Three screamingly silent days later I admitted “I have always believed that if I ever found my ideal love - a complete acceptance of all that I am; absolute loyalty, unconditional support, encouragement and equality, from someone who would accept and expect nothing less than the same from me… then also mix in intellect, curiosity, humour and chemistry… I WOULD GRAB LOVE – with both hands and never let go!
But I would have to be sure that it was real and not another illusion.
An illusion created by my own idealistic and romantic pedestal-placing heart, projected onto a smooth talker; a charming, talented, kind and careful person who has lovely manners, is courteous and doesn’t want to hurt me… I’ve done that before and it didn’t work out!
Phone lines and emails ran hot for six months between Ireland and Australia, while we explored the possibility of romance and dealt with doubts from both sides.
“I’m not your 23 year old with a ‘girl next door’ look, anymore… I’m over fifty and although I present well socially, once the wrapping is removed… It’s not that I don’t want to consider the possibility and I admit; since the surprising thought hit me, I have spent a lot of time completely distracted by that. But I don’t think I’m
ready – I’m not a tease (I’m talking about actions, not flirty words) and can’t promise what I can’t deliver… this is all new…”
He climbed aboard his silver charger, brandished words with conviction, clothed in romance and arrived in Perth. Thirty years melted away when he touched me. We married last year, surrounded by family and yachts. I am in love again AND living my dream to write full-time!
Recently I was asked to write a poem for a wedding.
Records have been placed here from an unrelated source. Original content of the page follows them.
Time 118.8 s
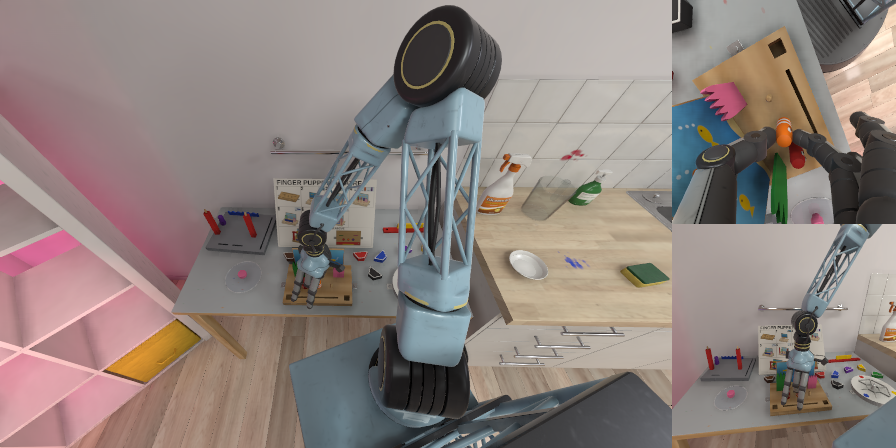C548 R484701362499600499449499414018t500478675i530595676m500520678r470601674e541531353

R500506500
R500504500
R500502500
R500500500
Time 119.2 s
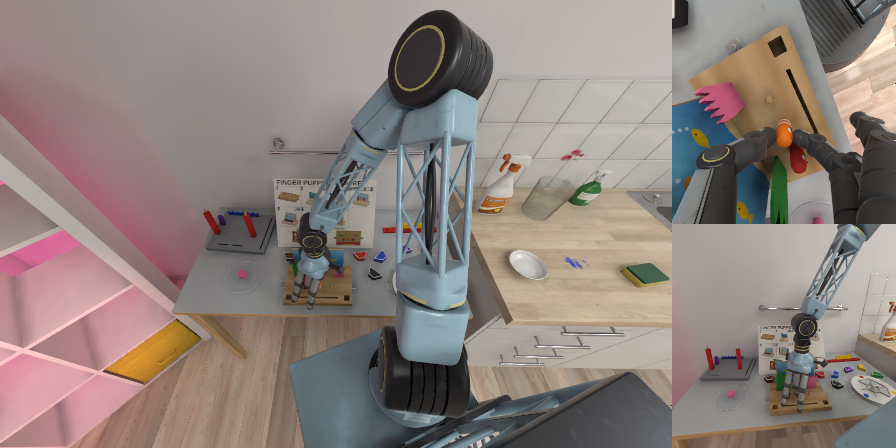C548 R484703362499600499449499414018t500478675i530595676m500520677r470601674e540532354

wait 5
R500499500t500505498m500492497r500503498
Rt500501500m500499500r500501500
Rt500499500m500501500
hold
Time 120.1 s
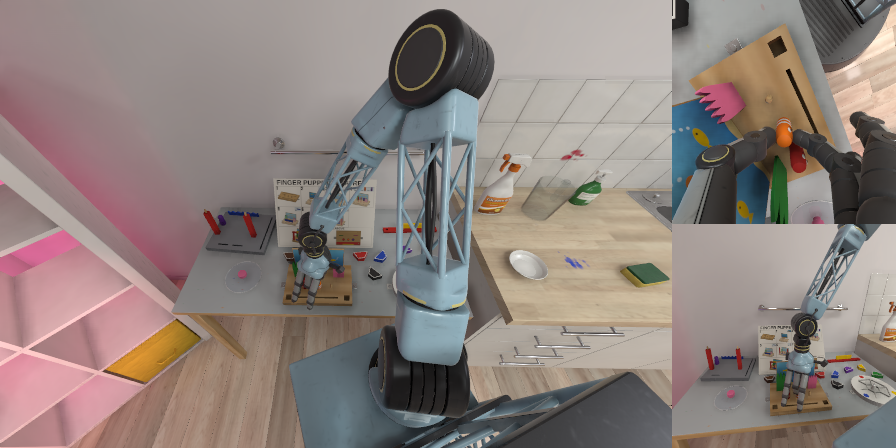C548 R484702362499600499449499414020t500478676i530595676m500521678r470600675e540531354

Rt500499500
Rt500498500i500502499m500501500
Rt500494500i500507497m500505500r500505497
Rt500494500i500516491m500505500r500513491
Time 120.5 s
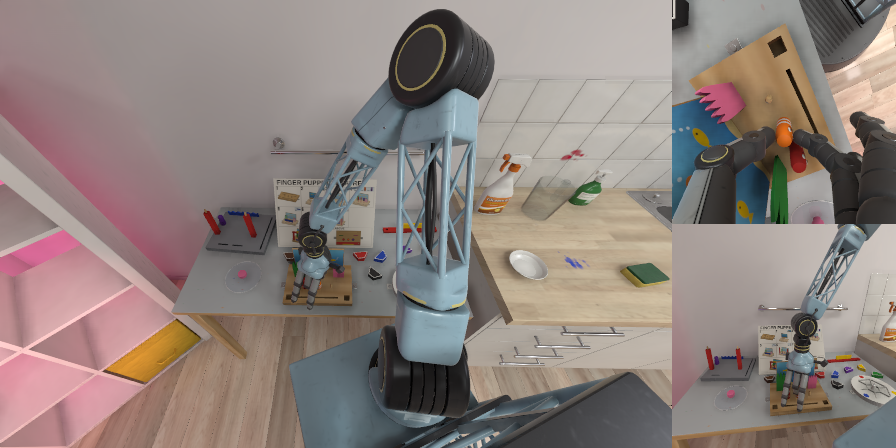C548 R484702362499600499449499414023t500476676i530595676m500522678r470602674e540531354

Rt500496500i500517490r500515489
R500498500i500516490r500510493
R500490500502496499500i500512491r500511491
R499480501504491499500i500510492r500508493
Three years ago I couldn’t have written any poem about romantic love. Thankfully, my Irish rock-n-roller proved me very wrong.
Another Valentine’s Day loomed and was important for a different reason.
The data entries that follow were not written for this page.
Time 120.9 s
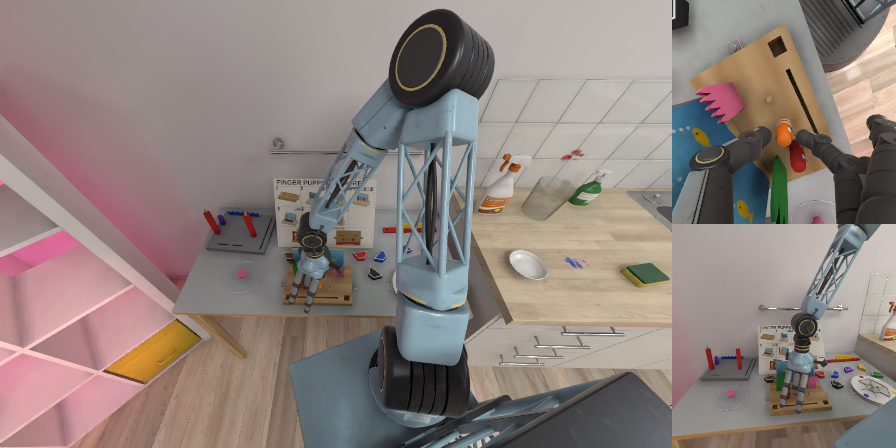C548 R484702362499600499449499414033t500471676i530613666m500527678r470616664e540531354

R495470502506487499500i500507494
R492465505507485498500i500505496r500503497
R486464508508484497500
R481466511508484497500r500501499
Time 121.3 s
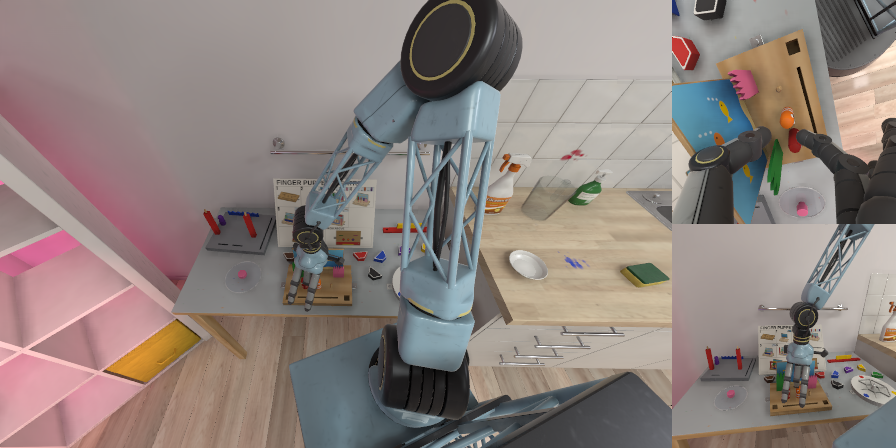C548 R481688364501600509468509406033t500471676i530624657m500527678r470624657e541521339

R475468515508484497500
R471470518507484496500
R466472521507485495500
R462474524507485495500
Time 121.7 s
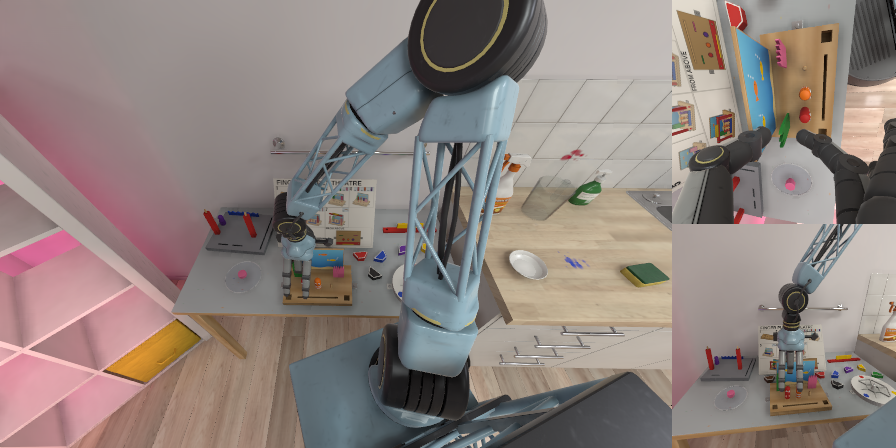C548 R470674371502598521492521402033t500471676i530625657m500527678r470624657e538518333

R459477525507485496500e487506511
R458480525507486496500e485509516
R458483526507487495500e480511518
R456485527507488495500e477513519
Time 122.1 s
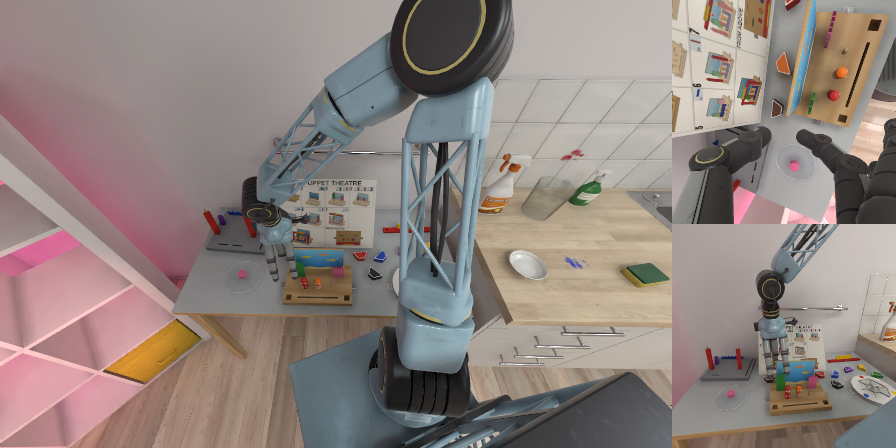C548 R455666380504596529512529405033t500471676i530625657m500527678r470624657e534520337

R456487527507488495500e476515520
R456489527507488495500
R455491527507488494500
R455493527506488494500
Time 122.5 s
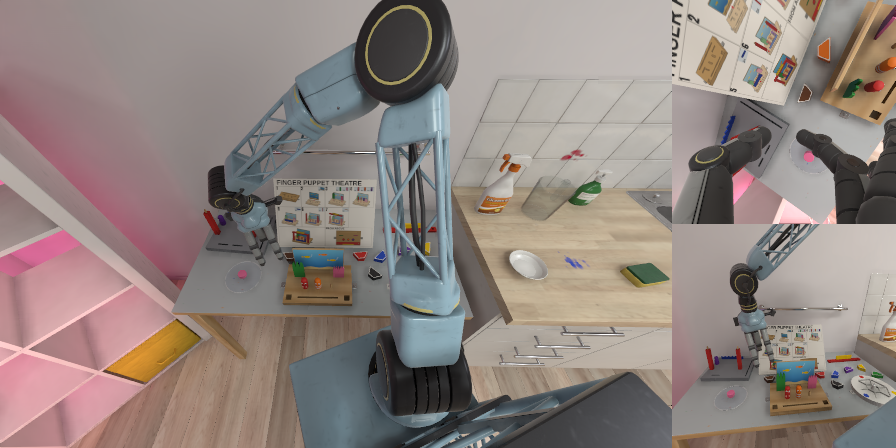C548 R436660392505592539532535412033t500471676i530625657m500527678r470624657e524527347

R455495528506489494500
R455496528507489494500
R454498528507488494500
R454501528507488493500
As I travelled from Australia to Ireland with the re-discovered love of my life, we flew over Iraq and Iran.
No Love for Valentine
Valentine’s Day 2003 Hans Blix’
will deliver his report to condemn or free
a rebel country held to high ransom,
ruthlessly sanctioned, surveill-ed and surrounded.
It’s supposed to be the day we say who we love
(or secretly admire) want and desire.
A day for smiles - not hate and guided missile
range – 93 miles! Colin Powell talks about
what they didn’t do – how they didn’t comply…
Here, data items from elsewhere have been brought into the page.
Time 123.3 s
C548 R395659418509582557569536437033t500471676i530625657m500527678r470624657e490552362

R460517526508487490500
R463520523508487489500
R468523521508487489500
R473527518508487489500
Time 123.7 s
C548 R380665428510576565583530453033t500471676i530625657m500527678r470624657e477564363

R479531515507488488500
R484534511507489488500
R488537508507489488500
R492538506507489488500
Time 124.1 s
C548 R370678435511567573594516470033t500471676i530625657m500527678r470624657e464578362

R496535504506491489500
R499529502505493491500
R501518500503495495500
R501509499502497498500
(He seems uncomfortable with his soldier lot.)
News TV says ‘Action could be imminent,
the second Weapons Inspectors leave Iraq.’
Think about that! Thousands who wait, prepare
for, even expect death. North Koreans re-
assemble their power plant and stand ready
to defend against George Bush who says his Armed
Forces ‘are second to none’ and can prove it!
Donald Rumsfeld has confidence that ‘we‘can
do whatever needs to be done…’ But Tariq
Aziz – Iraqi Diplomat with a cool
head declares ‘we have not violated 1441’.
France vetoed, now Russia and China
won’t agree to protect neighbouring Turkey
if there’s a war… They’ve also applied
recently for oil licences along with all
the rest of the world… ‘Keep Britain Safe. Be
alert but not alarmed.’ No need for tape or
plastic yet, though across the sea, every ‘good
ol’ boy’ stocked up on water, food and batteries…
Retail giants rub their hands as Mac’ers sets up
next to Pizza Hut, in the sand. A news-paper
carries a notice – ‘US Used Car
Salesman required in the desert.’ Seems that the
liberators aim to stay a while - smile and saunter
armed to the teeth. Shannon protestors gathered
to demonstrate against the US
Air Force making our space a target. Naked solidarity
for peace - against a war that
hasn’t happened yet… give it time! 6’ 6”
soldiers wander empty airport halls
at Heathrow and Gatwick. Stanstead has joined the
guarded group and Windsor wonders what’s going
on… People in the street ask what to do
if ‘something happens’. I don’t know – do you?